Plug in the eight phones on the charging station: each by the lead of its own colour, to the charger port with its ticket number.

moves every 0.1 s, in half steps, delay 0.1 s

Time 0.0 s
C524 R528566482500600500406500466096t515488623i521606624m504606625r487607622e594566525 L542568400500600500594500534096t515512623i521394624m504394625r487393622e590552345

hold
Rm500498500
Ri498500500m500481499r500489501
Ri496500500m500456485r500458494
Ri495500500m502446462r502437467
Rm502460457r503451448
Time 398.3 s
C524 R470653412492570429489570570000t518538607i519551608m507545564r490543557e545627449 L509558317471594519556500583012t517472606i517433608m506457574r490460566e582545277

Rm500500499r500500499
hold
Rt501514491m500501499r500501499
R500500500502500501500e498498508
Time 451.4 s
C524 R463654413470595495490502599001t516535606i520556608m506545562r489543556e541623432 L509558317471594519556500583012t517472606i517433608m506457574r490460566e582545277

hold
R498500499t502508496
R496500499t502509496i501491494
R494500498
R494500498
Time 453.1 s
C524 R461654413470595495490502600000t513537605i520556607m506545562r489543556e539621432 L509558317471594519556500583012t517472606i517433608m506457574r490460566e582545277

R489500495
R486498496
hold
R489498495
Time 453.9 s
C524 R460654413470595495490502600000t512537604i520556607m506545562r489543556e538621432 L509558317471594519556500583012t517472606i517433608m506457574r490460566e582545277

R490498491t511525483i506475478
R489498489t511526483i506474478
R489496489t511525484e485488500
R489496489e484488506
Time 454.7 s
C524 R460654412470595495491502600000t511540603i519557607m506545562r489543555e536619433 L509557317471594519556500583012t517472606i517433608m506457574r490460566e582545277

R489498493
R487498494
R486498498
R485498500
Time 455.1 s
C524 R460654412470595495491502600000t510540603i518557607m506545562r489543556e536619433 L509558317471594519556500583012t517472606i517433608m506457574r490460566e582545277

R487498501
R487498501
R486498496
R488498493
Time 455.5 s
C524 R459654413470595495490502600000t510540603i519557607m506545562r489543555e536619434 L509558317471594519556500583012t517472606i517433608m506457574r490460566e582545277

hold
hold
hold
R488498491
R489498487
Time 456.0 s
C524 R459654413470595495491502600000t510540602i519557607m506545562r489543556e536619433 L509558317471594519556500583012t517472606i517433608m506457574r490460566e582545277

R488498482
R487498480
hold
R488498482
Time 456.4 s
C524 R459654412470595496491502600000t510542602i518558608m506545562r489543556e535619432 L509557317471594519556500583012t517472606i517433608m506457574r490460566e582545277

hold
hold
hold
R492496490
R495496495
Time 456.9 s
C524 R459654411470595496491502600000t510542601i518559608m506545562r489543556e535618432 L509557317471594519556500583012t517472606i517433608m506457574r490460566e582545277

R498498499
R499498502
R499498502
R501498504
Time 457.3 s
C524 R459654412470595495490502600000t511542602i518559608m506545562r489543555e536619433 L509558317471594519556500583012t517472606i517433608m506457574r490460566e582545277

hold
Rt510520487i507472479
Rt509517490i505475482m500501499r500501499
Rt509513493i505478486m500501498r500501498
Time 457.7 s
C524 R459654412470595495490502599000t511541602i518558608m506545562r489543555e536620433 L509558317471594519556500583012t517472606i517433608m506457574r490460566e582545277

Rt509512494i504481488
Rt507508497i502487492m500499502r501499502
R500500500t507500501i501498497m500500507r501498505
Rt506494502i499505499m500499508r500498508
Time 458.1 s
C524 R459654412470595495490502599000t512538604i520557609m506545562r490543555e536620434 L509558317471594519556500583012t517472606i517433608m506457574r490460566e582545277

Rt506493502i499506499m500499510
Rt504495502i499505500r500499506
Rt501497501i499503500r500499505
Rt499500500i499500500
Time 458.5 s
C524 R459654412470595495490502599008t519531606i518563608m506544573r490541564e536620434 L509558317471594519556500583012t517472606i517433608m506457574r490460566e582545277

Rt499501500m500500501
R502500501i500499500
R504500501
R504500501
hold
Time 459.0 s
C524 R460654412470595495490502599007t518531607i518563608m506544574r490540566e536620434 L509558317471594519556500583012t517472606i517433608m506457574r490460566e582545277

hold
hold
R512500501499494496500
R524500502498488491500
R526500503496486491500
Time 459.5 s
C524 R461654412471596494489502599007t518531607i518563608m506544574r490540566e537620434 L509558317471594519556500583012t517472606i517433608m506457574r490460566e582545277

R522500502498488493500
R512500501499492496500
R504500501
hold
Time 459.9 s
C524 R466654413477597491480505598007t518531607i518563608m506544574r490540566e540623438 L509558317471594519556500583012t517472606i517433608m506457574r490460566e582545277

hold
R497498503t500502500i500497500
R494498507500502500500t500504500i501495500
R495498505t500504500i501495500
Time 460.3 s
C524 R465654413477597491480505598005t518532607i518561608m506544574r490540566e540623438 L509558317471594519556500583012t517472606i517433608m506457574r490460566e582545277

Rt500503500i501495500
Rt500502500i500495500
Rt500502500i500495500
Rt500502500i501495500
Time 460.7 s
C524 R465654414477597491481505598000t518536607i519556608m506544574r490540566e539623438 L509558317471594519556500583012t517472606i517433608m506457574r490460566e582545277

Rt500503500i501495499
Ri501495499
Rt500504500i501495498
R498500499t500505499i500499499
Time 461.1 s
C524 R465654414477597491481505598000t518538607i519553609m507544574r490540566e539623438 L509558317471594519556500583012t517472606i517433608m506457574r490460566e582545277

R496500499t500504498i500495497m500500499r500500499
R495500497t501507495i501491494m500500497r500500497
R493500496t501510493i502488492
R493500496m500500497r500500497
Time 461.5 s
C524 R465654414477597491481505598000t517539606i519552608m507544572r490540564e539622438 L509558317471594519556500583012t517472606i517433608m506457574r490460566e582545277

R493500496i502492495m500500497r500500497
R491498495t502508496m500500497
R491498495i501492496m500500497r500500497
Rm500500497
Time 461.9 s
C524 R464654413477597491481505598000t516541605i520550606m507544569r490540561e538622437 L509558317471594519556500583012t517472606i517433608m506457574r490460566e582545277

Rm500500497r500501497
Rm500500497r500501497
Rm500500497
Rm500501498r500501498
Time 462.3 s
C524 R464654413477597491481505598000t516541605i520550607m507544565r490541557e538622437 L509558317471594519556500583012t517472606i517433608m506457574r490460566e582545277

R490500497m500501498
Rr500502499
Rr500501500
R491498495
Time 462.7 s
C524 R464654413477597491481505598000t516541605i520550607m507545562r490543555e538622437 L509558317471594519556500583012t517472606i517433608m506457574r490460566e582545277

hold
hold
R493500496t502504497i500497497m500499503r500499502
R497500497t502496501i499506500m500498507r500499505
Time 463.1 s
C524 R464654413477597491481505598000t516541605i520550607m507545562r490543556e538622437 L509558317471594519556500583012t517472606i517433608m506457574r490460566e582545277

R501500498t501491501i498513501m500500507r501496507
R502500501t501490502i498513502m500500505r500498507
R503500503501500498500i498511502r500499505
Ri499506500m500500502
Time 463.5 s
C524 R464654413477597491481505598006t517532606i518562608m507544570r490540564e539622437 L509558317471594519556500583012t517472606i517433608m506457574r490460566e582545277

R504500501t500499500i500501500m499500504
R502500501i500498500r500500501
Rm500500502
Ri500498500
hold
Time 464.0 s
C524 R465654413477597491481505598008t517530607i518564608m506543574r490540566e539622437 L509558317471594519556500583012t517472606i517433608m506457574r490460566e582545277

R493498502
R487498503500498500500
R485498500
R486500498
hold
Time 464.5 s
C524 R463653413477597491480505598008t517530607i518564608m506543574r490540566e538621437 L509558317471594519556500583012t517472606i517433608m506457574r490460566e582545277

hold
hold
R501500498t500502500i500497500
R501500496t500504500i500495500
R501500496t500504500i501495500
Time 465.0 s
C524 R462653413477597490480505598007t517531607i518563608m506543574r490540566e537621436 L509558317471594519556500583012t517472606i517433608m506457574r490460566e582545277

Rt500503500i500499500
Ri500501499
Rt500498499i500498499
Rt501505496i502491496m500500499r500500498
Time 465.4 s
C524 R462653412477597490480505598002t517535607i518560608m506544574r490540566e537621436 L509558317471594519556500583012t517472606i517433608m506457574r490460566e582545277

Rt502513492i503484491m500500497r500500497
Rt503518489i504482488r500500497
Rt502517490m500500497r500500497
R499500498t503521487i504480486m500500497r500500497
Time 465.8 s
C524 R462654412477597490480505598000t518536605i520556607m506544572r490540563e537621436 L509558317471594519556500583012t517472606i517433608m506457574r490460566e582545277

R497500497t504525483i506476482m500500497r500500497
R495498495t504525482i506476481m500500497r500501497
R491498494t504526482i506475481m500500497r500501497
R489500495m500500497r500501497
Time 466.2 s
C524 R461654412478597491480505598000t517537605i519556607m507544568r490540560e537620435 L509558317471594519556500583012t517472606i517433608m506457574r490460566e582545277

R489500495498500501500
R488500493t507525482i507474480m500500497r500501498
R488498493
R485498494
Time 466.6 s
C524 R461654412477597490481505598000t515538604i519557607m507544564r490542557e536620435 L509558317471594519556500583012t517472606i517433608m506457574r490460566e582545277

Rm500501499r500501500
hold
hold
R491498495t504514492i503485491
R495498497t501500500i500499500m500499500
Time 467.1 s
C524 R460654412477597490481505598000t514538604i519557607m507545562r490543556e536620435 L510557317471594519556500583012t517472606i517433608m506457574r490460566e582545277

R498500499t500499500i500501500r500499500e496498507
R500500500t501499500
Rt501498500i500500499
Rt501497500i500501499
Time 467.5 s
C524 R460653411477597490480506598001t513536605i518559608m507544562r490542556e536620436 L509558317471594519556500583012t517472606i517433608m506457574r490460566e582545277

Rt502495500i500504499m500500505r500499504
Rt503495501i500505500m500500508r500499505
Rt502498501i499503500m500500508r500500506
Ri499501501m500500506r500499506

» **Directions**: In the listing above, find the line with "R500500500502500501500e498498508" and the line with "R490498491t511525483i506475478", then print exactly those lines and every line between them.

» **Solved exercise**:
R500500500502500501500e498498508
Time 451.4 s
C524 R463654413470595495490502599001t516535606i520556608m506545562r489543556e541623432 L509558317471594519556500583012t517472606i517433608m506457574r490460566e582545277

hold
R498500499t502508496
R496500499t502509496i501491494
R494500498
R494500498
Time 453.1 s
C524 R461654413470595495490502600000t513537605i520556607m506545562r489543556e539621432 L509558317471594519556500583012t517472606i517433608m506457574r490460566e582545277

R489500495
R486498496
hold
R489498495
Time 453.9 s
C524 R460654413470595495490502600000t512537604i520556607m506545562r489543556e538621432 L509558317471594519556500583012t517472606i517433608m506457574r490460566e582545277

R490498491t511525483i506475478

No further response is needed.